To support its strike missiles, the Pentagon says, the PLAN is building advanced reconnaissance, surveillance and command and control systems to provide targeting information to its warships and submarines.
“The addition of land-attack capabilities to the PLAN’s surface combatants and submarines would provide the PLA with flexible long-range strike options. This would allow the PRC to hold land targets at risk beyond the Indo-Pacific region from the maritime domain,” the report said.
A focus on subs
Submarines remain a priority development for the PLAN, with new undersea warfare technology and an expansion of shipyards to manufacture underwater vessels, according to the Pentagon report.
“The PLAN currently operates six nuclear-powered ballistic missile submarines (SSBNs), six nuclear-powered attack submarines (SSNs), and 46 diesel-powered attack submarines (SSs),” the report said. “The PLAN will likely maintain between 65 and 70 submarines through the 2020s, replacing older units with more capable units on a near one-to-one basis.”

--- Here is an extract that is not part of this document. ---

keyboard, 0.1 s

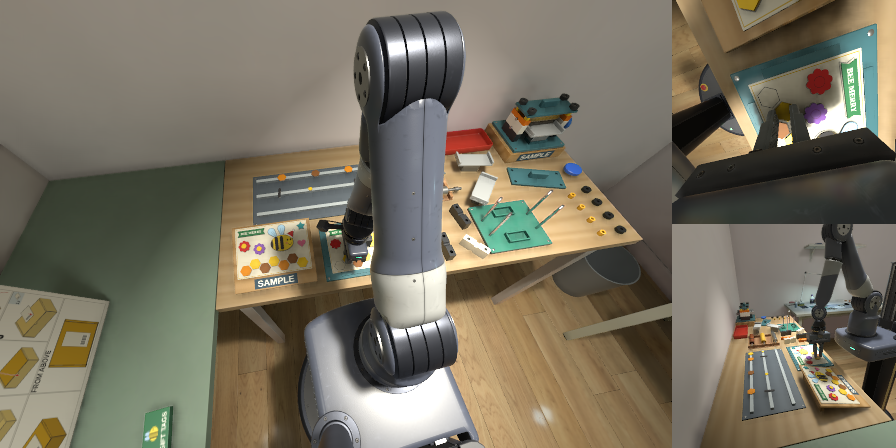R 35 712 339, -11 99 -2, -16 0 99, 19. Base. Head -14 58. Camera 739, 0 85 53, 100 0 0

A major concern is the growth of China’s anti-ship cruise missile firing submarines that include 12 Russian Kilo-class subs, most of which fire anti-ship missiles. China’s missile-firing submarine fleet includes 13 Song-class boats and 17 Yuan-class boats, with production of 25 additional Yuan-class subs planned by 2025.

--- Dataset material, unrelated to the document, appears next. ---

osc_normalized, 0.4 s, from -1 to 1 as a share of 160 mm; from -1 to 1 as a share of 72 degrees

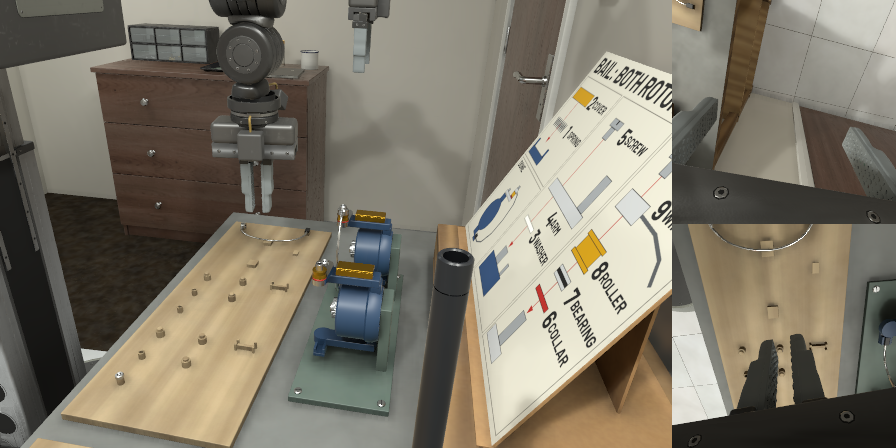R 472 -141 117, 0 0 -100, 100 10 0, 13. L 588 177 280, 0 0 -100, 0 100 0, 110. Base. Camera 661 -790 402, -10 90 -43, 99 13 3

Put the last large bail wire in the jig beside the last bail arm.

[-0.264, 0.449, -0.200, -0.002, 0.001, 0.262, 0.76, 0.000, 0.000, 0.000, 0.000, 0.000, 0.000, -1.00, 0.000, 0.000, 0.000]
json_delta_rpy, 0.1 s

Its nuclear submarine fleet includes 12 vessels, including six attack submarines and six nuclear-missile firing boats that the report described as the country’s first credible sea-based strategic nuclear strike vessels.
A total eight nuclear-missile submarines are planned by 2030 as part of a plan announced by Chinese President Xi Jinping for “stronger growth” in nuclear missile submarines. Additional nuclear attack submarines are being built that “could provide a clandestine land-attack option if equipped with land-attack cruise missiles (LACMs),” the report says.

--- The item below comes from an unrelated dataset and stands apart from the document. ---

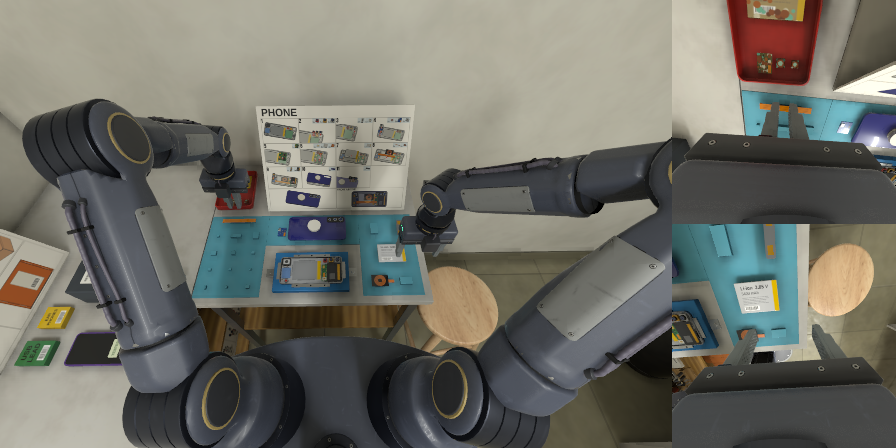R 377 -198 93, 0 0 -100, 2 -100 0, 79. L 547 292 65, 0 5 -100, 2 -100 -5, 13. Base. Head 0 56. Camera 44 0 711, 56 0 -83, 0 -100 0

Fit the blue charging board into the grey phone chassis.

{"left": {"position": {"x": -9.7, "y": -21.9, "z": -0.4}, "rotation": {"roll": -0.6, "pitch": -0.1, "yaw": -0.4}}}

The Chinese submarine force is expected to surpass the number of American submarines by 2030. But analysts say U.S. underwater warfare capabilities, including nuclear missile-firing subs, attack and non-nuclear missile submarines, will remain greater.
To bolster expeditionary warfare skills, the PLAN is rapidly building amphibious warfare ships, including a new category called the Yushen class. Yushen class are highly capable large-deck amphibious ships that will provide the PLAN with an all-aspect expeditionary capability,” the report said. “The Yushen class can carry a large number of landing craft, troops, armored vehicles, and helicopters.”
The navy already has seven large Yuzhao class amphibious transport docks with an eighth ship undergoing sea trials last year.
The amphibious warship “provide the PLA with greater capacity, endurance, and more flexibility for long-range operations than the PLAN’s older landing ships,” the report said.
The amphibious ships are deployed with marines and equipped with air-cushioned landing craft, helicopters, tanks, and armored vehicles.
PLAN aircraft carriers include the first domestically built ship, the Shandong, a modified version of the Soviet-built Liaoning sky-jump decked carriers. A third carrier is being built and will be larger than the two earlier carriers and be equipped with a catapult aircraft launcher.
Additional carriers are planned along with new carrier-based aircraft, the report said. The current jet is the J-15, with versions currently being modified for electronic warfare.
The PLAN also has built a prototype of a carrier-based airborne warning and control aircraft that the Pentagon said “appears externally similar to the E-2C/D Hawkeye.”
PLAN marines also have been expanded from two brigades of about 10,000 marines to eight brigades to be used for expeditionary, conventional and irregular warfare. PLAN marines are deployed at China’s first overseas base at Djibouti on the Horn of Africa.
The marines there provide “the PRC with the ability to support a military response to contingencies affecting the PRC’s investments and infrastructure in the region and the approximately 1 million PRC citizens in Africa and 500,000 in the Middle East,” the report said, using the acronym for People’s Republic of China.